= Lucius Cestius Pius =

Latin rhetorician

Lucius Cestius, surnamed Pius, Latin rhetorician, flourished during the reign of Augustus.

He was a native of Smyrna, a Greek by birth. According to Jerome, he was teaching Latin at Rome in the year 13 BC. He must have been living after AD 9, since, we are told that he taunted the son of Quinctilius Varus with his father's defeat in the Teutoburgian Forest (Seneca the Elder, Controv. i. 3, 10).

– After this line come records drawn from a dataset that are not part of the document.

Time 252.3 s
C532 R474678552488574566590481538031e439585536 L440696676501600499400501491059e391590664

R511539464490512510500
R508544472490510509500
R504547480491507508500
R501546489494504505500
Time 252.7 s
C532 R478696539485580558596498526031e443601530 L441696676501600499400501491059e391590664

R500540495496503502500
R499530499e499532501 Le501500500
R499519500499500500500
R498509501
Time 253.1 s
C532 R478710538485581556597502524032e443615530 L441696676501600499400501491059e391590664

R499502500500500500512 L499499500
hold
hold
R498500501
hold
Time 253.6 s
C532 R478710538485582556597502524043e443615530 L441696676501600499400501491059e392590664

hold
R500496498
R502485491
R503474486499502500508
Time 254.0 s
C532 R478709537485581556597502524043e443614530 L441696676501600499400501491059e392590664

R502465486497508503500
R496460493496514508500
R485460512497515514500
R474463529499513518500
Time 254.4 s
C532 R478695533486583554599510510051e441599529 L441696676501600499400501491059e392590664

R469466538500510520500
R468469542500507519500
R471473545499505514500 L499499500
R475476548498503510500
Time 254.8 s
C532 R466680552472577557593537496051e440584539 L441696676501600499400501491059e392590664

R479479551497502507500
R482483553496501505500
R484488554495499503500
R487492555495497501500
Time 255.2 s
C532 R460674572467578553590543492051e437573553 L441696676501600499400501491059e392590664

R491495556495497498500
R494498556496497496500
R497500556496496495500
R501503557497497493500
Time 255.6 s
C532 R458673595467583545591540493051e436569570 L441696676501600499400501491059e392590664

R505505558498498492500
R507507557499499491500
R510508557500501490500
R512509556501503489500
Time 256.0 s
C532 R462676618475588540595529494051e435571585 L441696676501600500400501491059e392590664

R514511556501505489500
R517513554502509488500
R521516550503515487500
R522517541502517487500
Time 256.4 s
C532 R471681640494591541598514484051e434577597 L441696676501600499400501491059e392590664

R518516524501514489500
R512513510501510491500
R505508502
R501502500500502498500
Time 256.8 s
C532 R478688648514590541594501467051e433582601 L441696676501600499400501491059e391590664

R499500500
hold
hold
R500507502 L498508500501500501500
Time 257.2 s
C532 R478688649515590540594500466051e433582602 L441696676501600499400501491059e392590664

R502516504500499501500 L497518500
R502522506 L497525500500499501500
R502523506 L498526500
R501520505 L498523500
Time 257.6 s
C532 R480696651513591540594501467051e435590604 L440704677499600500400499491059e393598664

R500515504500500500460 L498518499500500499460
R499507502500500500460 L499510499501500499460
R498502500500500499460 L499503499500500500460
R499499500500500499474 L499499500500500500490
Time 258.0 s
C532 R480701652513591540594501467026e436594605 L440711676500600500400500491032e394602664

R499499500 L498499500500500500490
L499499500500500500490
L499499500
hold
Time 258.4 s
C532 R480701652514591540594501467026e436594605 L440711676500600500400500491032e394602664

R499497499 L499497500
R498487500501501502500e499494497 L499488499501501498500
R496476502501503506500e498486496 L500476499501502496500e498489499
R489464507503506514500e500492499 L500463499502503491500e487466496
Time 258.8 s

Cestius was a man of great ability, but vain, quarrelsome and sarcastic. Before he left Asia, he was invited to dinner by Cicero's son, then governor of the province. His host, being uncertain as to his identity, asked a slave who Cestius was; and on receiving the answer, "he is the man who said your father was illiterate," ordered him to be flogged (Seneca, Suasoriae, vii. 13).

As an orator in the schools Cestius enjoyed a great reputation, and was worshipped by his youthful pupils, one of whom imitated him so slavishly that he was nicknamed "my monkey" by his teacher (Seneca, Controv. ix. 3, 12). As a public orator, on the other hand, he was a failure. Although a Greek, he always used Latin in his declamations, and, although he was sometimes at a loss for Latin words, he never suffered from lack of ideas. Numerous specimens of his declamations will be found in the works of Seneca the rhetorician.

See the monograph De Lucio Cestio Pio, by FG Lindner (1858); J Brzoska in Pauly-Wissowa's Realencyclopädie, iii. 2 (1899); Teuffel-Schwabe, Hist. of Roman Lit. (Eng. tr.), 268, 6; M Schanz, Geschichte der römischen Litteratur, ii.